If ties are eliminated does not symmetry trump number of flips?

That is, if "tails" was used instead of "heads" would not the answer have to be the same?

For symmetry to hold, you need to change "heads" to "tails" in the given condition as well. There is no guarantee that P(Joe flipped more heads|Someone flipped more heads) + P(Joe flipped more tails|Someone flipped more tails) = 1, because the given part has changed.

I envisioned that removing ties made the given parts equivalent.

That is, if "someone has flipped more heads" then necessarily "someone has flipped more tails."

But all it means for sure is that "someone else flipped fewer heads."

The counter example is if no tails have been flipped at all and Joe has flipped one more time than Moe.

Then it's not true that someone has flipped more tails. I missed that point.

I was contending, nevertheless, that the answer is always 50% that it was Joe.

But the above distribution (e.g. HHHHH / HHHH)cannot occur for Moe [Moe never has more flips than Joe.]

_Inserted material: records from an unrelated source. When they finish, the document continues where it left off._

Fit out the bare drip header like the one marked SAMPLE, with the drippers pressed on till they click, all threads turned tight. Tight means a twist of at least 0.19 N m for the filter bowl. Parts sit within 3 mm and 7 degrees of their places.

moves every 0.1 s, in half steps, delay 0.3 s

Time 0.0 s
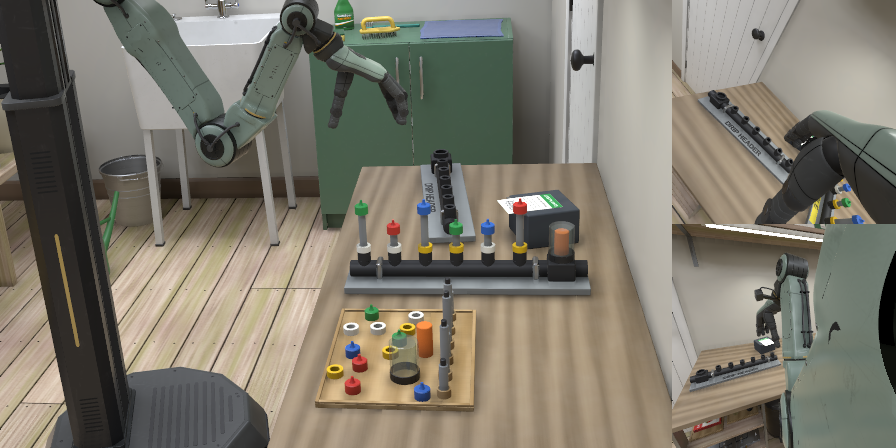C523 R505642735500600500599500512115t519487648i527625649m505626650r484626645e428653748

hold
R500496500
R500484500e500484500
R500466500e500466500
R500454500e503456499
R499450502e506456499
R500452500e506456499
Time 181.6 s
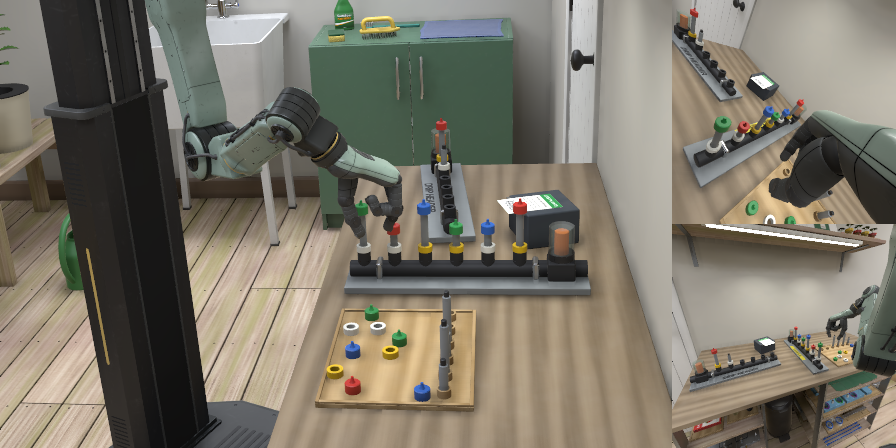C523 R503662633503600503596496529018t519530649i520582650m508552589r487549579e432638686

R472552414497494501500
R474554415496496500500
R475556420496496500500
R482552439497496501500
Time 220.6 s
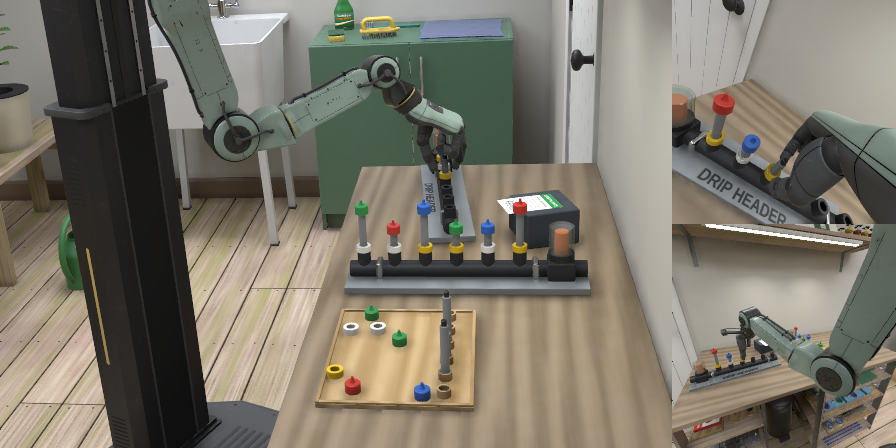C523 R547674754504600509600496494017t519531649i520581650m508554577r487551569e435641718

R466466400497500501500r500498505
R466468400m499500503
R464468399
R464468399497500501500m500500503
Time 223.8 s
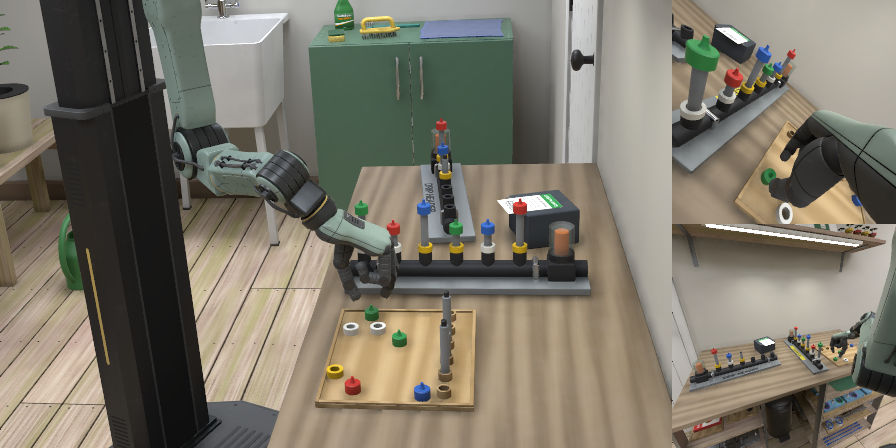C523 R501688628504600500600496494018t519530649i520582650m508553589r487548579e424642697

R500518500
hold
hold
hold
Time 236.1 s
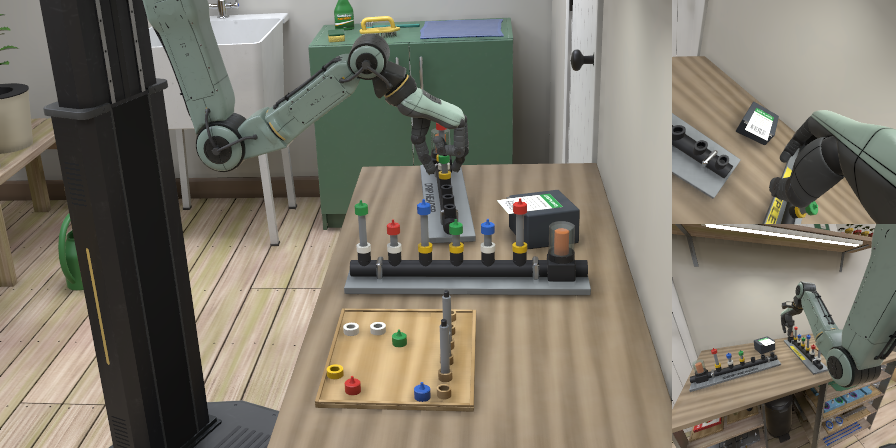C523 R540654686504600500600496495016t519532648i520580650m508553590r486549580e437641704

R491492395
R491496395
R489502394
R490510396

So the symmetry is broken, and proximity to a 50% result depends on the total number of flips being large, just as you say.

The best wording would have been that after 2n+1 flips someone has more heads.

What is the probability that it is Joe?

Analysis: the first 2n flips expect to give J&M equal numbers of heads.

Joe's last flip has a 50% chance of giving him another one.

Thanks for thinking this through with me, patiently.